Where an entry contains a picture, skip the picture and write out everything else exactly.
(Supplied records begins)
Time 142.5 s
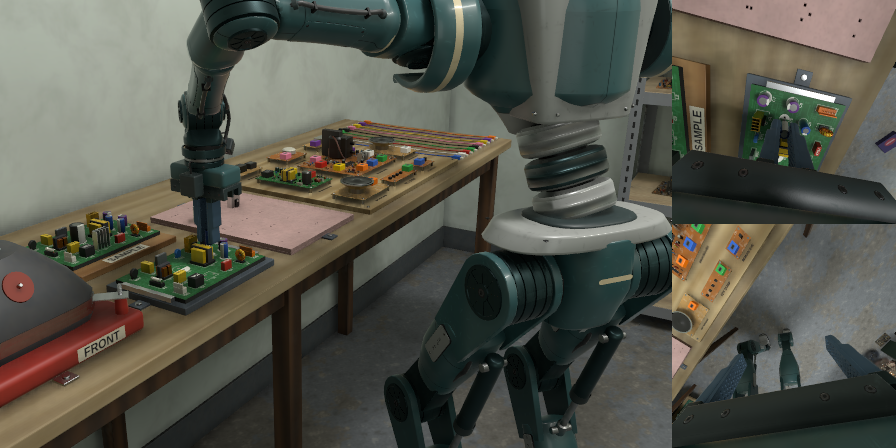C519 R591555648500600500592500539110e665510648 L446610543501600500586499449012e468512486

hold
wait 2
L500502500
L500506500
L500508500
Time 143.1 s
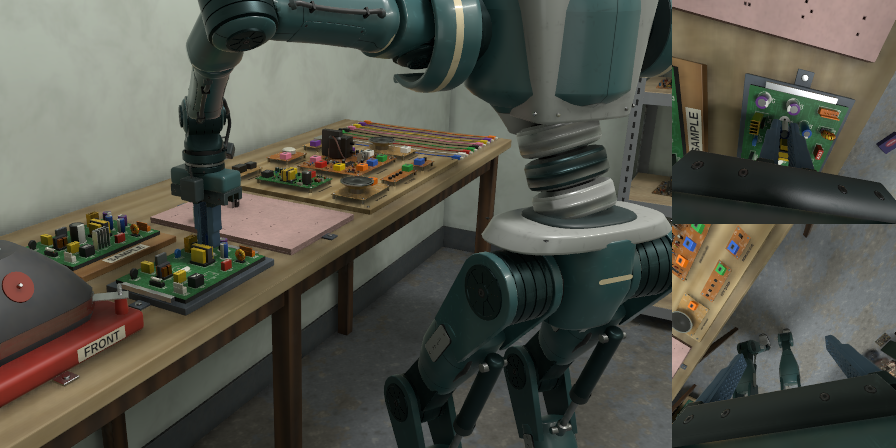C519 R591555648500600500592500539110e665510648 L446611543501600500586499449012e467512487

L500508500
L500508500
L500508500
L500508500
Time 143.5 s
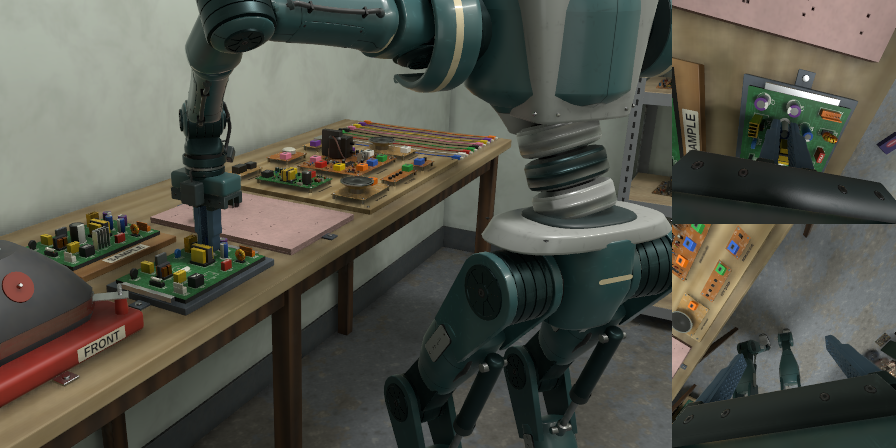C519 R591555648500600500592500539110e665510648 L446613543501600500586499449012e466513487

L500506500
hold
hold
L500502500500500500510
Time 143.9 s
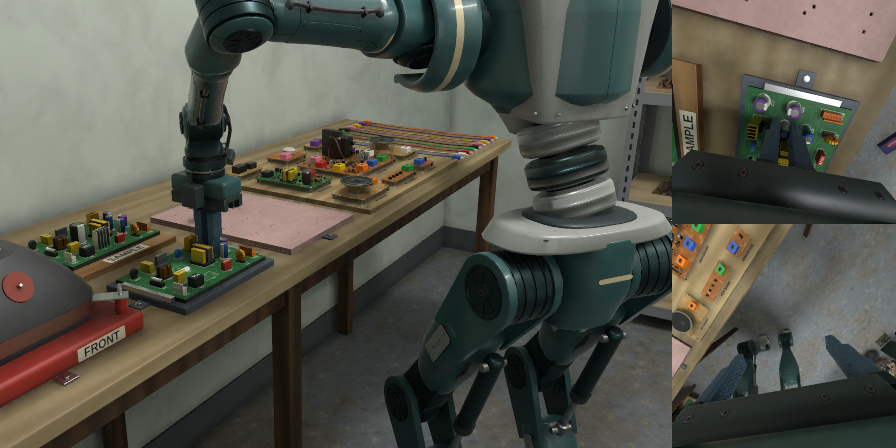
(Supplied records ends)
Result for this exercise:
Time 142.5 s
C519 R591555648500600500592500539110e665510648 L446610543501600500586499449012e468512486

hold
wait 2
L500502500
L500506500
L500508500
Time 143.1 s
C519 R591555648500600500592500539110e665510648 L446611543501600500586499449012e467512487

L500508500
L500508500
L500508500
L500508500
Time 143.5 s
C519 R591555648500600500592500539110e665510648 L446613543501600500586499449012e466513487

L500506500
hold
hold
L500502500500500500510
Time 143.9 s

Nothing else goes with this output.